Bravery is required in everyday life. There’s only so much one can control, even with preparation. Surprise news or experiences can change one’s outlook on an event anticipated to go differently. An errant and broken baseball bat flies into the stands at a ballfield and a spectator who loves the game is injured. A subway commuter who never had to worry about getting to work on time now has to wonder if public transportation is the best way to travel.

So it is with town government news. Bravery is required to run for elected office. Putting oneself in the public eye is a sure way to know, by vote tally, how many of one’s fellow residents and neighbors support, trust and believe in a specific candidate to elect him or her to an office where decisions will be made on voters’ behalf.

Bravery is again required when an elected board, once seated with the goal of overseeing a community’s best interests, chooses its leaders.

This should be done in public session and a board member needs to steel him or herself for opposition to a goal to be a chairman or chairwoman, president or vice president.

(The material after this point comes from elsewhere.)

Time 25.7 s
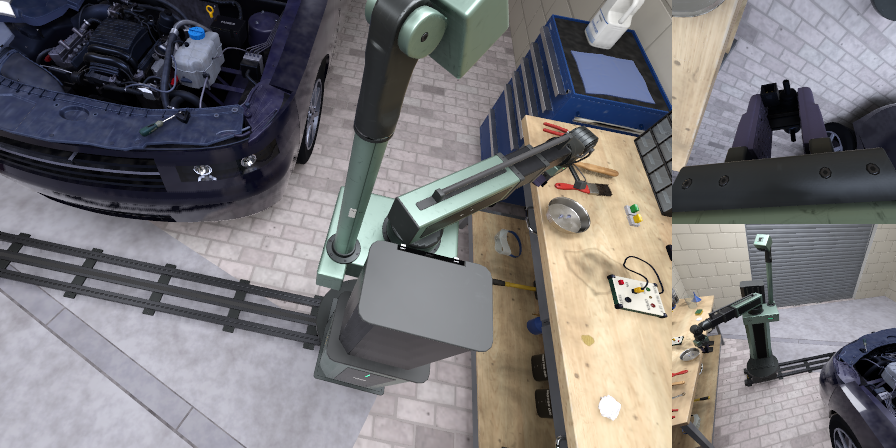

In the purest of local democracy, this happens. Sometimes in some towns and cities, there are publicly discussed bumps and scrapes along the way. It might not be a comfortable spot for a prospective board leader to here why another prospective board leader might be a better choice or fit. Or, why changing the status quo is a good or bad idea.

It’s important to have those discussions in open session and not decided in advance, or, to appear that the discussions may have been held in advance. There is enough raising of the eyebrows when hearing the latest political news at the national level. Let’s keep the level of skepticism at the local level to a minimum.